Please note that each patient experiences and tolerates pain differently. You will probably feel some pain following surgery, and your surgeon will work with you closely to monitor and help manage your pain.
Will I need physical therapy?
Physical therapy is necessary after an ACL repair or reconstruction procedure to properly strengthen and recover the knee. Rehabilitation varies for each patient, and your surgeon will customize your regimen specific to you.
When can I drive a car after surgery?
Your surgeon may require a functional assessment before clearing you to operate a vehicle after ACL surgery. When you can safely drive a car will depend on several factors, including which knee (left or right) was injured, your range of motion to safely operate the gas and brake pedals, and when you stop taking prescription pain medication. When a patient can drive after surgery will be based on the surgeon’s recommendation and depends on their personal preference and post-op protocol.

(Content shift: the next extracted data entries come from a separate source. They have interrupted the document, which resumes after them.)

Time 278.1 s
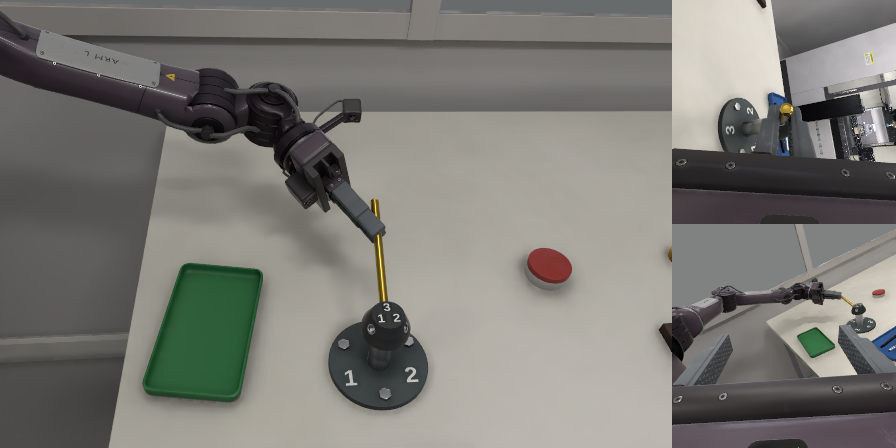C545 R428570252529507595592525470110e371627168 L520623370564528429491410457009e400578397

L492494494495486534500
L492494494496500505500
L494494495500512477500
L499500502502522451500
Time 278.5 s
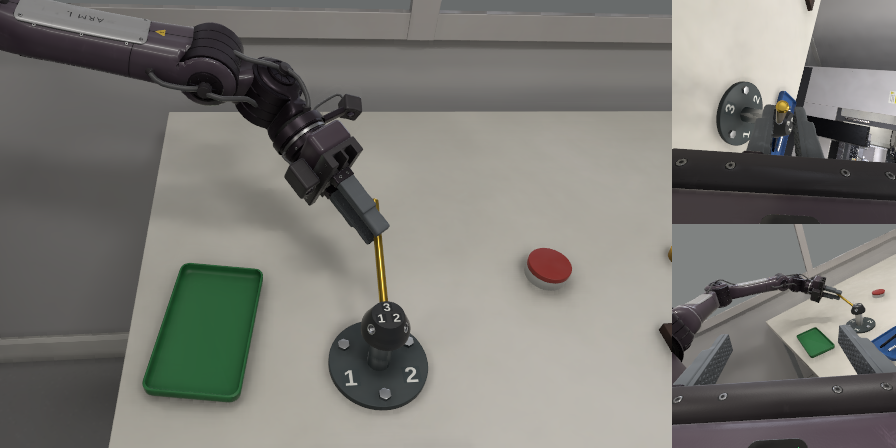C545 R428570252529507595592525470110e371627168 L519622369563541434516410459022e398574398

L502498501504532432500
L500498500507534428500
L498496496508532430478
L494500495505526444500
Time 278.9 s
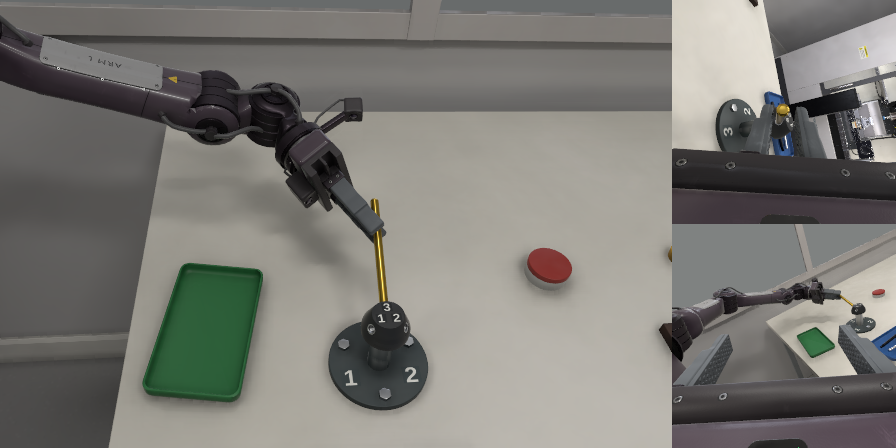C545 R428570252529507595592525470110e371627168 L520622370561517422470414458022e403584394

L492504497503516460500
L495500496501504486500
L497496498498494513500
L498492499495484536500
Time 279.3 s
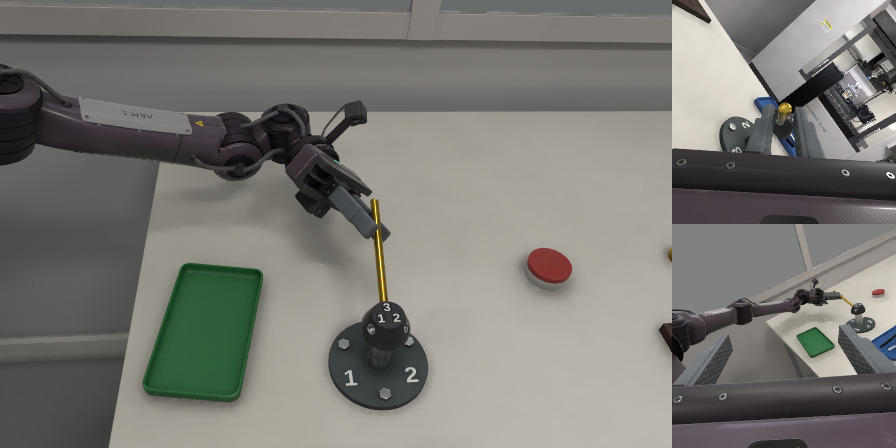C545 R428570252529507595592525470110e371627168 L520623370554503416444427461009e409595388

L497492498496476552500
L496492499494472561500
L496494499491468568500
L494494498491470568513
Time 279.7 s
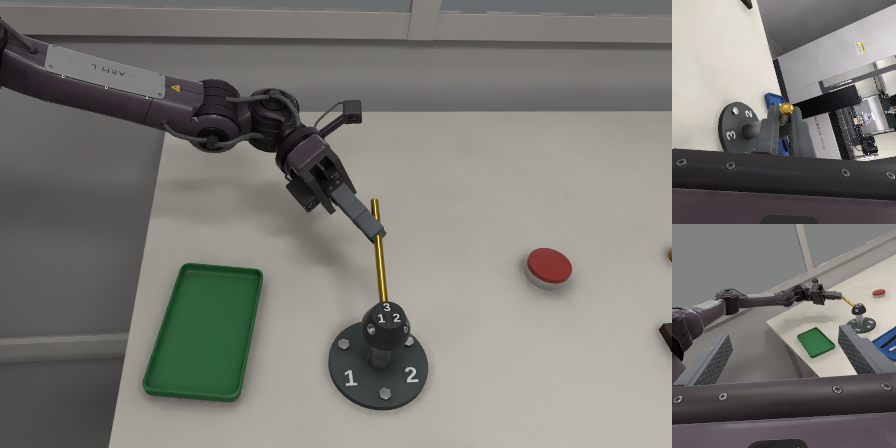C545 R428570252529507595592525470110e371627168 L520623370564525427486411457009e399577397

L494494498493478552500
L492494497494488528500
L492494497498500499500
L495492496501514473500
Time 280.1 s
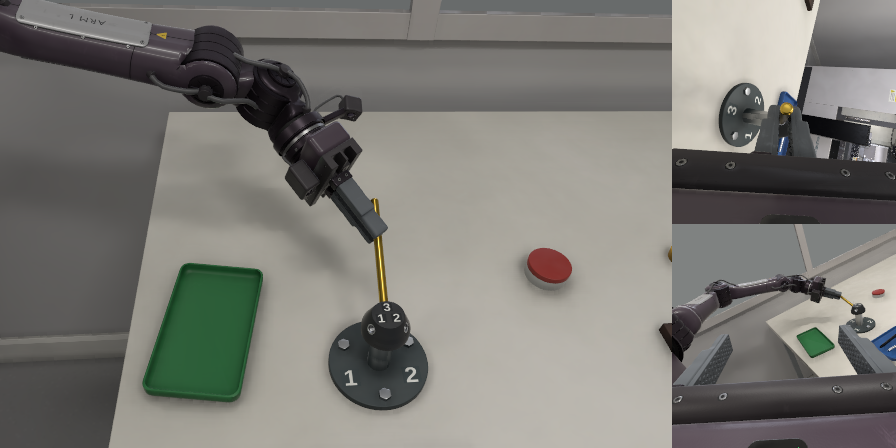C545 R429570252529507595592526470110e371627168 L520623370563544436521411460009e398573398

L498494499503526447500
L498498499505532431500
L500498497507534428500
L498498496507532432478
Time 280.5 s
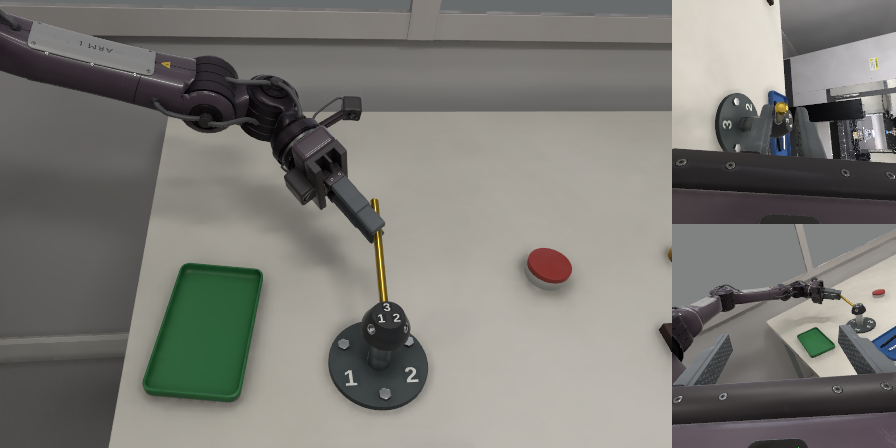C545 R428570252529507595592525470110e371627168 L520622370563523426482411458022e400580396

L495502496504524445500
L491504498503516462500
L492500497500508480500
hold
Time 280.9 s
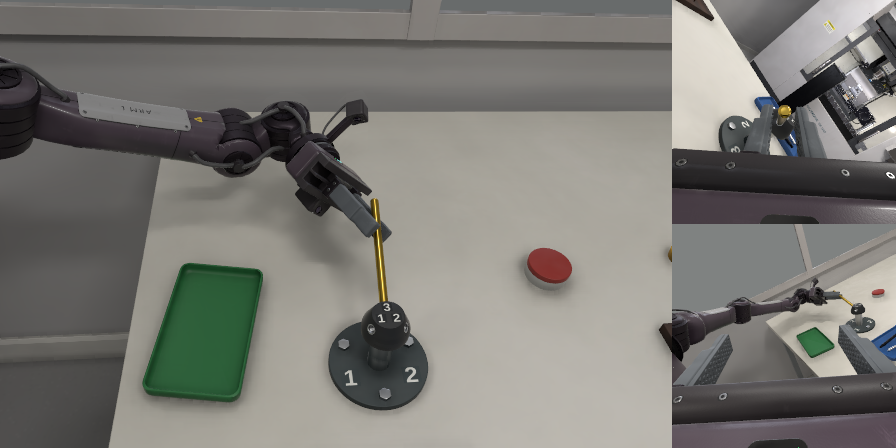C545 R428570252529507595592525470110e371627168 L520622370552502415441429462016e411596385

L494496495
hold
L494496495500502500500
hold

When can I return to work or school?
Several factors determine when you can return to work, including your profession, your work environment, and how you feel after your procedure. Your surgeon will recommend a timeline specific to your needs and recovery process.
When can I return to sport or activity?
Several factors impact when you will return to sports or activities, and not every patient will return at the same time.
Typically, recovery time is shorter for ACL repair patients.3 After ACL reconstruction, it could take as long as a year or more before a patient can safely return to sports and activities. A longer recovery period may reduce the risk of reinjury.18 Your surgeon will work closely with you to customize your timeline and determine when you can safely return to play.